Greg Meng, co-executive producer, Days of Our Lives (1999–present): NBC came to us and said we have to cut our licensing fee in half. Well, everyone was freaking out: It can’t be done!
Ken Corday: We’ve had to reinvent the way we do the show; it’s a much tighter, leaner machine. We’re still on the air because we showed we could do the show for half the cost. Quite a bite.
Bill Hayes: When Susan and I started out in this business, we read through every episode the night before, staged it, timed it, rehearsed it, and the next morning started again. Then we rehearsed for the cameraman, had a dress rehearsal, notes, and then we did the taping.
Susan Hayes: Today, your blocking rehearsal is “Cross to his elbow, and then leave the room. Got it, thanks. Moving on.”
It became clear that the American daytime drama was doomed. The eccentric, low-rated Passions was first to fall in 2008, but then came some shockers. Irna Phillips’ venerable Guiding Light—the longest-running show in radio and TV history—was extinguished in 2009, followed by As the World Turns in 2010. Then, on April 14, 2011, to the dismay of soap fans, ABC announced the cancellation of both All My Children and One Life to Live. In 2012, only four daytime soaps will air on the three legacy networks.
Tina Sloan: We believed we could save Guiding Light. We knew that if our 72-year-old-show went, everybody would go. [CBS President and CEO] Les Moonves and I had a talk, and he said, “I gave you an extra year or two.” Then he replaced us with a game show.
Chris Goutman: We knew that when Guiding Light went off, our days [on As the World Turns] were numbered. I was bawling like a baby when they announced it.
Erika Slezak: I think that Brian Frons, the head of ABC Daytime, doesn’t believe in the genre. He never believed they could last. My biggest objection is ABC saying people don’t want entertainment anymore; they want information. That’s ridiculous. People always want entertainment.
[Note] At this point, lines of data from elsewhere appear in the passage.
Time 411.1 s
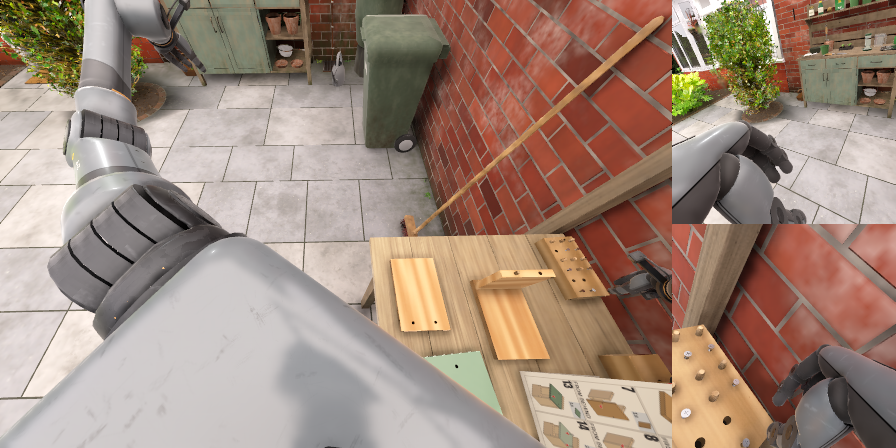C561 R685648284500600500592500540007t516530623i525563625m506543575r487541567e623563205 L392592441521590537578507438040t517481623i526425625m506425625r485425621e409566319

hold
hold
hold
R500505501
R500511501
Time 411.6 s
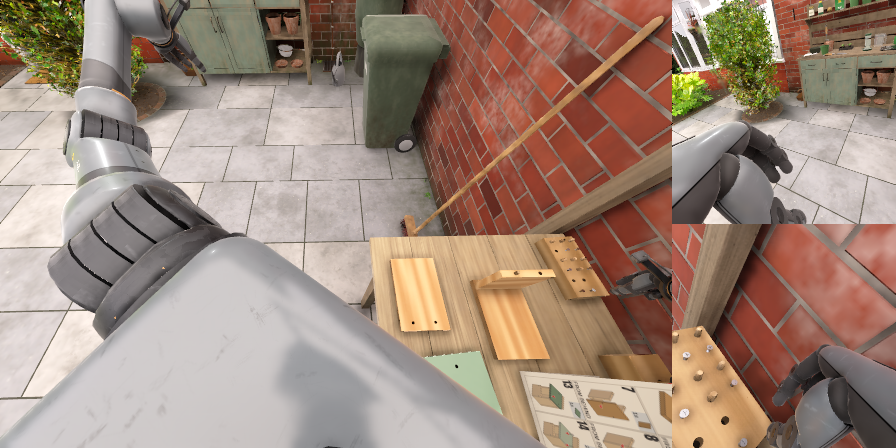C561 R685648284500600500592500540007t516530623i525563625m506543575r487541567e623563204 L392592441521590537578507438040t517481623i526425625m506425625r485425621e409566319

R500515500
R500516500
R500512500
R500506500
Julie Hanan Carruthers: I’m a little shell-shocked. I feel part of the cultural fabric of what I’ve grown up with is disintegrating and changing.
Don Hastings: CBS didn’t even say goodbye to us after 50 years. There was nothing to anybody on the show who had served on it, any kind of official “Gee, we’re sorry, and good luck.” The show itself gave the cheapest party I’ve ever been to. Just a very sad end. That’s the part I don’t miss.
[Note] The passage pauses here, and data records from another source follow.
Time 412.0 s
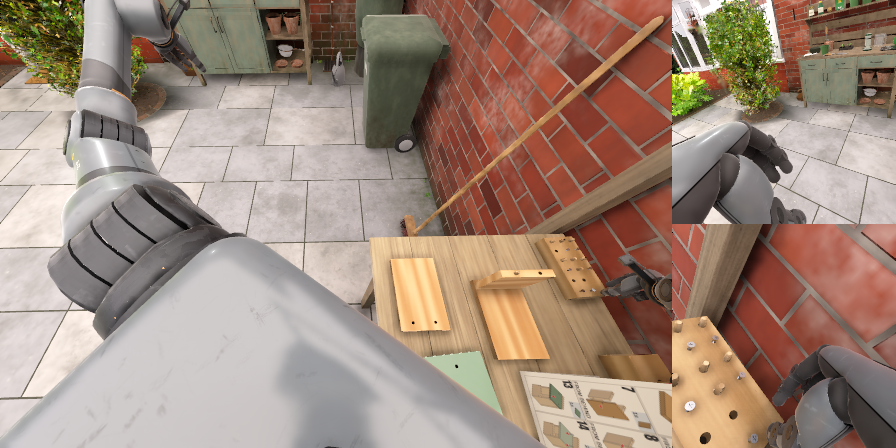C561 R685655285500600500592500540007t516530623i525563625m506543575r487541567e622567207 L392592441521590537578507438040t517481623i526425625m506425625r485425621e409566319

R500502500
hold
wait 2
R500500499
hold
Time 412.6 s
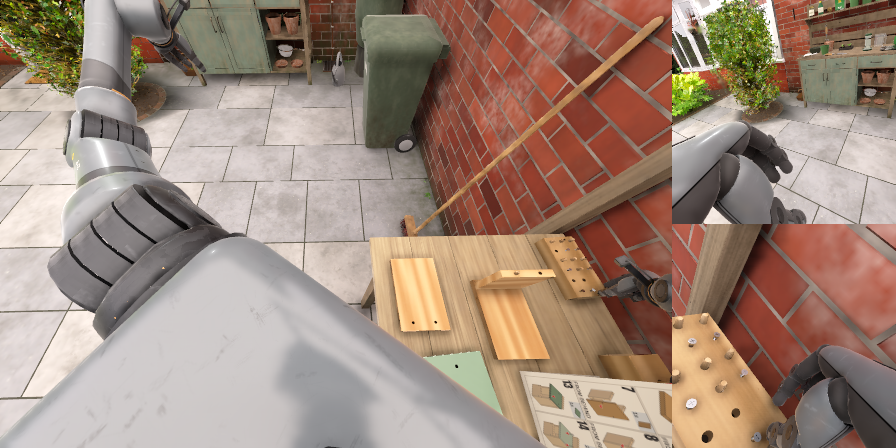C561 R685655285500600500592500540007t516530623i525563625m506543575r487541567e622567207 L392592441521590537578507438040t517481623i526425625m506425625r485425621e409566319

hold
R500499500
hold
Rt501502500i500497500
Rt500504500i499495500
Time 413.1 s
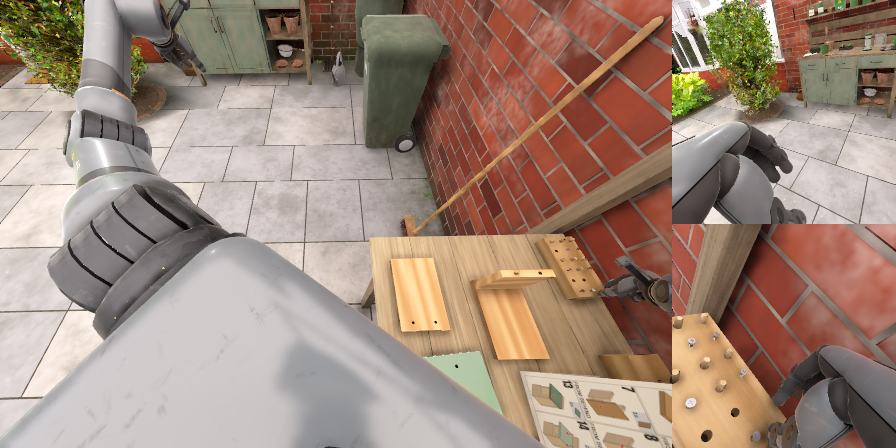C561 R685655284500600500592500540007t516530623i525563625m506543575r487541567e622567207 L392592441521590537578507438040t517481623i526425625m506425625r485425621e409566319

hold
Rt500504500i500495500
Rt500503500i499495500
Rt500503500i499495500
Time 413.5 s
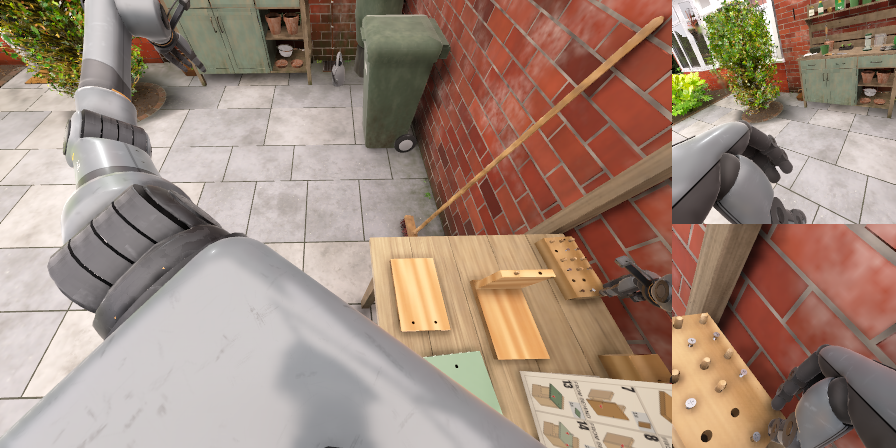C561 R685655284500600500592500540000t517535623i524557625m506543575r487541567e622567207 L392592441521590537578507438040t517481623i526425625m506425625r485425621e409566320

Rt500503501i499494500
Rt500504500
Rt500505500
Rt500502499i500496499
But all soap fans love a good resurrection story. Since 1995, shoestring-budget short-form serials for the Internet, such as Venice and Empire, have attracted loyal followers who pay annual subscriptions to watch on YouTube and other outlets. Three months after ABC cancelled All My Children and One Life to Live, it made a surprise announcement: The shows would live on, in a downscaled form, on the Web. Prospect Park, an indie production company, will begin airing new episodes online when the shows’ network TV runs ends. It’s the ultimate cliffhanger: Can a beloved American institution reboot in the 21st century?
Roger Newcomb, founder, Welovesoaps.net: We invented the term “indie soap” a few years ago. It’s how we refer to all these Web series, which are like minisoaps with continuing story arcs from week to week. That’s the future.
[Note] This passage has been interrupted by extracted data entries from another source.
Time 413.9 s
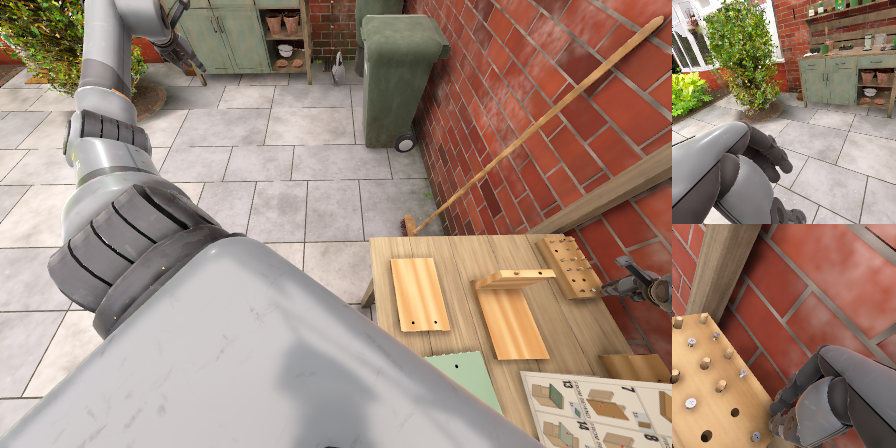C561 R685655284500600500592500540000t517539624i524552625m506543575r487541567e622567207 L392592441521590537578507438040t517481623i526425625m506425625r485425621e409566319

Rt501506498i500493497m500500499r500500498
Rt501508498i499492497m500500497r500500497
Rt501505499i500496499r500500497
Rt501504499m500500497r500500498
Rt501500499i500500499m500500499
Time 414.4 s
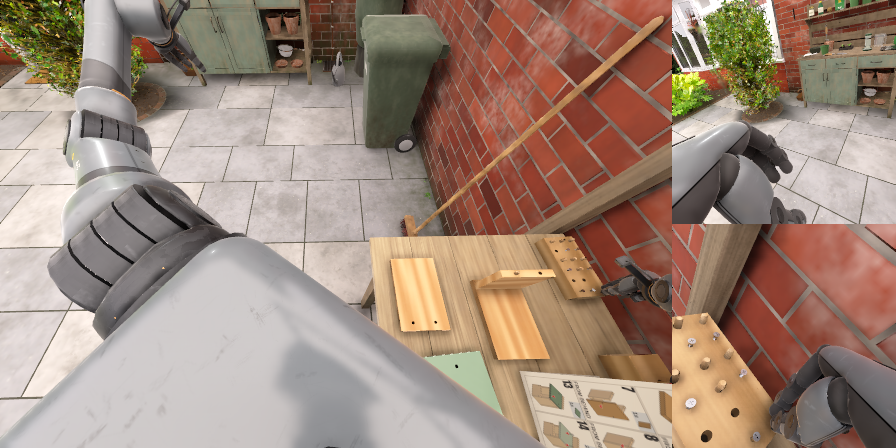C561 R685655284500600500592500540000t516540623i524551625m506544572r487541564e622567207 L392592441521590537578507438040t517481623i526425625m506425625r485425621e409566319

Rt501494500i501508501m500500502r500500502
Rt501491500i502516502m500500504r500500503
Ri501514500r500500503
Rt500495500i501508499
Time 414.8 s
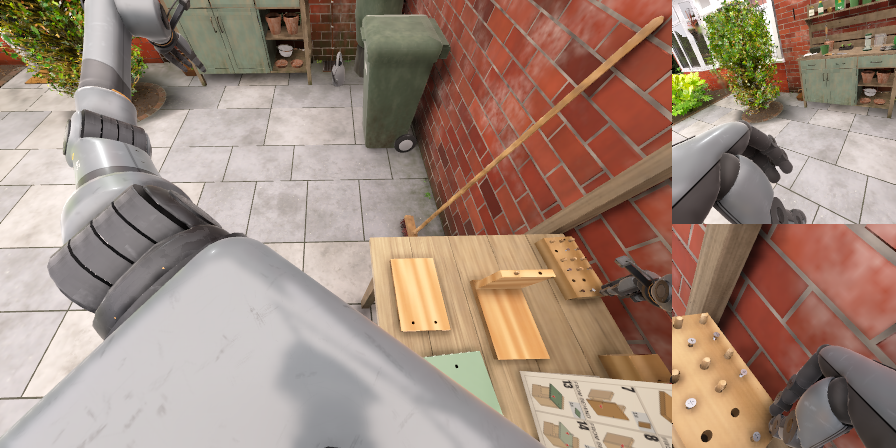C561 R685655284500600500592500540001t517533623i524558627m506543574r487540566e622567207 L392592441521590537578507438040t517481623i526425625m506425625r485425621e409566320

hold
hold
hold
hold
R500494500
Frank Valentini, executive producer, One Life to Live (2003–present): Our society underestimates the attention span of people on the Internet. It’s a different platform, but it’s still entertainment. I think a longer form will work. It’s obvious where the technology is going, and people aren’t getting tired of looking at nice, large, beautiful screens.
Kay Alden: The potential exists for a return to the very origins of the soap opera format.
Roger Newcomb: In the early 1950s, there were so many articles that said soap operas were for housewives who were moving around the house and listening to radio; no way they are ever going to sit in front of a TV and watch this stuff. Now I read that people aren’t going to want to watch soaps on their computers. I think the technology is going to keep changing and make everything meld together.
Barbara Bloom: It will evolve. It’s just not going to evolve in the traditional sense. That part is over. And it’s not coming back.